Peace through victory - the American way.

Monday, August 07, 2006

There's Wildfire Fuel In Those San Diego Canyons Too.

Several years ago wildfires decimated San Diego County. (Here.) Many homes in the backcountry and on the outskirts of the city were destroyed. Their proximity to the fuel, brush and trees, doomed the homes. Three years later some in San Diego are pushing an initiative to preserve the many canyons that exist within the city limits. (Here.)

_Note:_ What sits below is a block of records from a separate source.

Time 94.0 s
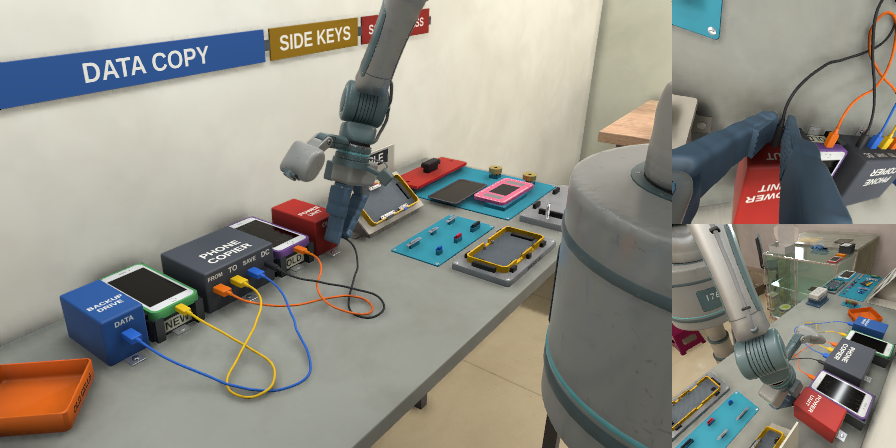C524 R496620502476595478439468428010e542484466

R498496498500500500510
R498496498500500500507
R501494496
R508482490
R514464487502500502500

It's not known to many outside San Diego that our city is not just a coastal town. The attraction of a canyon view within San Diego's city limits rivals the best coastal views along our beaches. There are many canyons running throughout the city bringing a bit of the backcounty into urban neighborhoods. My densely populated neighborhood is flanked by canyons and is three miles from downtown and the harbor. In my twenty years of living here I've seen possums, racoons, skunks, and squirrels cross my backyard. One summer a pair of small foxes spent their days lounging on a ledge of the cliff that encloses my yard. Once a hawk swooped down to my patio and grabbed a dove that was feeding there.

I have to admit I like the canyons, the skunks notwithstanding. Canyon preservationists use a pretty metaphor to describe the canyons as "the lungs" of San Diego and relentlessly accentuate the positive. (Here.)

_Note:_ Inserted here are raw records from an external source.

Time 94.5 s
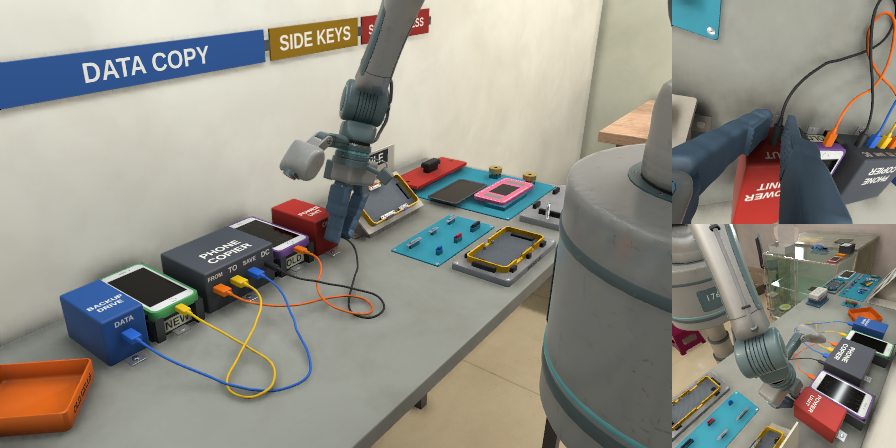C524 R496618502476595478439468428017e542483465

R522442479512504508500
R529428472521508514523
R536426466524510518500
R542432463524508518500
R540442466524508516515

Yet there's something else about canyons that isn't so benign. The vegetation in the canyons is fuel for wildfires. And these canyons aren't far away in the backcountry next to a few scattered homes here and there. These canyons are found throughout the city right next to thousands of homes.

The people who lost homes in the Cedar fires three years ago mostly lived in rural San Diego County. But back in 1985 residents of Normal Heights, a neighborhood well within the city limits of San Diego, saw their homes burned to the ground by a fire that started in a nearby canyon. (Here.) Perhaps preserving the canyons isn't such a great idea, after all.